This Python script for X-Chat replaces links like this: [[de:Linux]] with the corresponding URL, when either you or someone else types them. It requires X-Chat 2.0.6 or later.

To install it, copy the text below and save it into a file called wmlinksubber.py in your xchat directory and then start/restart X-Chat, or load it via the menu Window -> Plugins and Scripts....
X-Chat directories:

  1. Unix-based systems
    1. most likely ~/.xchat or ~/.xchat2
  2. Windows
    1. C:\Documents and Settings\username\Application Data\X-Chat 2\

If you don't want it to replace text which you type, then place a # at the beginning of the line EVENTS.append(("Your Message", 1)), and reload the plugin with the Window -> Plugins and Scripts... menu, if it is already loaded.

Script is available on authors subpages:

Colloquy

A plugin to make wiki links clickable is available for Colloquy, an IRC client for Mac OS X. Although the source is included, it is too long to post here. You can download it from:

ircII

A brief ON trigger for ircII that works with the #Wiki-link filter below. If I was really elite this would all be in ircII script language, but that would be really too awful to contemplate: besides which, the filter can be useful for other purposes.

 set exec_protection off
 on public -
 on #^public 0 * if (match(*[[* [$2-])) { exec mwlink $shellfix($Z$1<$0> $2-) } { echo $Z$1<$0> $2- }

Note: setting exec_protection off could make you vulnerable to exploits by others unless you know what you're doing with your ON triggers.

Also, the $Z$1<$0> $2- is my preferred format for channel messages; yours may differ.

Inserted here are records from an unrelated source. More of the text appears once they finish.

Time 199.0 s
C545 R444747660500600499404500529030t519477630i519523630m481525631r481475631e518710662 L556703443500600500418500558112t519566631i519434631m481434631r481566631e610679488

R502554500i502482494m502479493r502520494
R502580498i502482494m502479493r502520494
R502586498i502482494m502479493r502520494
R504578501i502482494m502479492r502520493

This is efficient in the sense that it only invokes the filter for lines containing a wiki link; it is inefficient because it invokes it for every line. I couldn't get persistent process communication working for ircII--if someone else can, that would be great.

EPIC4

This ircII-derived client can use almost the same script as ircII, above:

 set exec_protection off
 on public -
 on #^public 0 * if (match(*[[* [$2-])) { exec -direct mwlink $Z$1<$0> $2- } { echo $Z$1<$0> $2- } 

Note that the -direct option to /exec is used instead of the $shellfix() function, which EPIC4 does not provide.

ChatZilla

To install this script, copy it into a file called wikilinks.js somewhere convenient, and add it to Auto-load scripts on the Startup tab under Global Settings.

To configure the formatting applied to Wikilinks, use this commands:

  • /wiki-links-class [{class}] to use the CSS class set by the munger rule, you can then style this class of link with your motif file, the default class is "wiki-link"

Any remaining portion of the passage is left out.